子どもは、身のまわりで見聞きする言葉を吸収します。動画やテレビ、ゲームの中に乱暴な言葉が多いと、それを取り入れやすくなります。すべてを避けるのは難しいですが、視聴する内容を一緒に選ぶ、見る時間を決める、できるだけ一緒に見て気になる言葉には「これは使わない言葉だね」と声をかけるなど、環境を少し整えるだけでも影響は変わってきます。

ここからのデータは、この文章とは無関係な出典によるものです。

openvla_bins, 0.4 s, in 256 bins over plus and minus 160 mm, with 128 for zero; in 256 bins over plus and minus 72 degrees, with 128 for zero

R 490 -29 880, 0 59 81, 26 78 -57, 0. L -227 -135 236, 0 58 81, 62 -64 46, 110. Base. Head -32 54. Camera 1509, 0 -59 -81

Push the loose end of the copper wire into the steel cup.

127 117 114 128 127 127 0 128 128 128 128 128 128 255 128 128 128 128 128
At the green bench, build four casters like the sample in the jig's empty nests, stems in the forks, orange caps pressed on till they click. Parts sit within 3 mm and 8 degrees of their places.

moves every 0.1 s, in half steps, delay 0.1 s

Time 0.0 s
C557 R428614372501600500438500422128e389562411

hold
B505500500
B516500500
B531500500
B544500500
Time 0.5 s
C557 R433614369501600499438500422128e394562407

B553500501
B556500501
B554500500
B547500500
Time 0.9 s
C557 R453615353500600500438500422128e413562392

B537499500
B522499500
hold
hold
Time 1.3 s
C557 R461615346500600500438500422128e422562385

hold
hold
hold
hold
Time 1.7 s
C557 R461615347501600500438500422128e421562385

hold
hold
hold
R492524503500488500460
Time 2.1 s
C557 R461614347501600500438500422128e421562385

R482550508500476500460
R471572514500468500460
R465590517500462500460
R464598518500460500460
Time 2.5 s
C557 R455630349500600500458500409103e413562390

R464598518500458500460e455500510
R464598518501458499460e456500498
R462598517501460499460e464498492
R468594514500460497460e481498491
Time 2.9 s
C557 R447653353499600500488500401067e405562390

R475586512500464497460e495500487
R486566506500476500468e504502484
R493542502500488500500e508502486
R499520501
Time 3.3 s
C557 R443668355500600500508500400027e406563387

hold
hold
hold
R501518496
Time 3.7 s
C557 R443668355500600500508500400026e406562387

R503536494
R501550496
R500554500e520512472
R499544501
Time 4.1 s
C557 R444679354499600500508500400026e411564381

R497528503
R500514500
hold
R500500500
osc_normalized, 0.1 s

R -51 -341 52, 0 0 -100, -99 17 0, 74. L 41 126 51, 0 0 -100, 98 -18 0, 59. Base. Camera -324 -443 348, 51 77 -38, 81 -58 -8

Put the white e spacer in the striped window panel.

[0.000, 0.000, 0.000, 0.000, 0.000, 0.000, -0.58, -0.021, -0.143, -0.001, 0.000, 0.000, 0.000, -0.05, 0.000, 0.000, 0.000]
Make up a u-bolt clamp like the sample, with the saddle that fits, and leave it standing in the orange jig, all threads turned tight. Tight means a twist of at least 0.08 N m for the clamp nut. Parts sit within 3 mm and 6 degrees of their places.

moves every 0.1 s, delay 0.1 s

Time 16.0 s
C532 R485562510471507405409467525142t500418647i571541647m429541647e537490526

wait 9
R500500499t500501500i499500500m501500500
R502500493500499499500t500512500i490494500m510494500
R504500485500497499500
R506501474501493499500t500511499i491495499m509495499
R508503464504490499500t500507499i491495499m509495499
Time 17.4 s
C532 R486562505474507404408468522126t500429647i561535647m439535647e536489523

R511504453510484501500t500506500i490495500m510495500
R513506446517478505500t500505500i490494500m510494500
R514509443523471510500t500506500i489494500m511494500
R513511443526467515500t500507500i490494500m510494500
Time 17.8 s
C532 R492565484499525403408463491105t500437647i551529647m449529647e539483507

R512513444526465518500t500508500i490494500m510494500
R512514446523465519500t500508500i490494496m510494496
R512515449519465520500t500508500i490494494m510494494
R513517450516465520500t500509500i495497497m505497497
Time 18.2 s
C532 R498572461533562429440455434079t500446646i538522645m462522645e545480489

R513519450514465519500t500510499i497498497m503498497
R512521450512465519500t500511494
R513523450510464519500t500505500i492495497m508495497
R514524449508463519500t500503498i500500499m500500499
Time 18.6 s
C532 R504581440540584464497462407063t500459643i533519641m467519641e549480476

「動画で覚えたのか、急に『しね』なんて言い出してドキッとしました。強く叱るより、悲しい気持ちを伝えて、見る動画を一緒に選ぶようにしたら、少しずつ言わなくなってきました」という声も聞かれます。あわてず環境から見直すのも一つの方法です。
4歳児を育てる保護者

長く続く・エスカレートするとき

多くは一過性ですが、乱暴な言葉が長く続く、友達をくり返し傷つける、注意してもエスカレートしていくといった場合は、その言葉の裏に、うまく表せない困りごとやストレスが隠れていることもあります。そんなときは、家庭だけで抱え込まず、園の先生と様子を共有し、連携して見守るとよいでしょう。集団の中での姿を知る先生の視点は、家庭では気づきにくいヒントをくれます。気になる状態が続くときは、自治体の子育て相談窓口などに相談してみるのも安心につながります。

よくある質問

乱暴な言葉を使うのは、しつけが足りないからでしょうか?
そうとは限りません。乱暴な言葉は、多くの場合ことばを獲得していく成長の一過程で、響きの面白さや大人の反応、まわりの模倣などから使うことがあります。しつけの不足と決めつけず、まずは落ち着いて理由に目を向けることが大切です。
強く叱ってやめさせるのはダメですか?
頭ごなしに強く叱ったり罰したりするのは逆効果になりやすい対応です。恐怖で一時的に止まっても理由は伝わりにくく、見ていないところで使うようになることもあります。淡々と対応し、言われた側の気持ちを短く伝え、別の言い方を一緒に考えるほうが効果的です。
『うんち』『おしり』を連発して困ります。どうすれば?
とくに2〜3歳ごろは、音の響きや大人が慌てる反応そのものを面白がっていることが多いものです。大げさに反応するほど盛り上がってしまうので、あえて淡々と受け流すのが向いています。多くは成長とともに落ち着いていきます。
友達の影響で覚えたようです。友達と遊ばせない方がいい?
遊びを制限する必要はありません。友達や年上の子の言葉をまねするのは自然なことです。使ったときに『その言葉は聞くと悲しいな』と気持ちを伝え、別の言い方を提案する関わりを続けましょう。家庭や動画など、他の環境も一緒に見直すと安心です。
いつまで様子を見ていいですか?相談の目安は?
多くは一過性ですが、長く続く・友達をくり返し傷つける・注意してもエスカレートするといった場合は、園の先生と様子を共有して連携するとよいでしょう。気になる状態が続くときは、自治体の子育て相談窓口などに相談すると安心です。

まとめ

子どもの乱暴な言葉に、決まった一つの正解はありません。ただ共通して言えるのは、多くは言葉を身につけていく途中の姿であり、過度に心配しすぎなくてよいということです。面白がらず、強く罰しすぎず、淡々と受け止めながら、伝えたかった気持ちを言葉にする手伝いをする。この関わりを続けるうちに、その子なりの言葉で気持ちを表せるようになっていきます。

乱暴な言葉への関わりチェックリスト

  • 驚いたり笑ったりせず、淡々と落ち着いて対応する
  • 「そう言われると悲しいな」と言われた側の気持ちを短く伝える
  • 言いたかった気持ちを代わりに言葉にし、別の言い方を提案する
  • 望ましい言葉が使えたら、その場で認める
  • 大人自身の言葉づかいや、動画・テレビなどの環境を見直す
  • 面白がる・体罰や人格否定・無視しすぎは避ける
  • 長く続く・エスカレートするときは園や自治体の窓口と連携する

乱暴な言葉が出た日も、その子が新しい言葉と向き合っている成長の途中です。あわてず、その裏にある気持ちにそっと目を向けながら、一緒に言葉を育てていきましょう。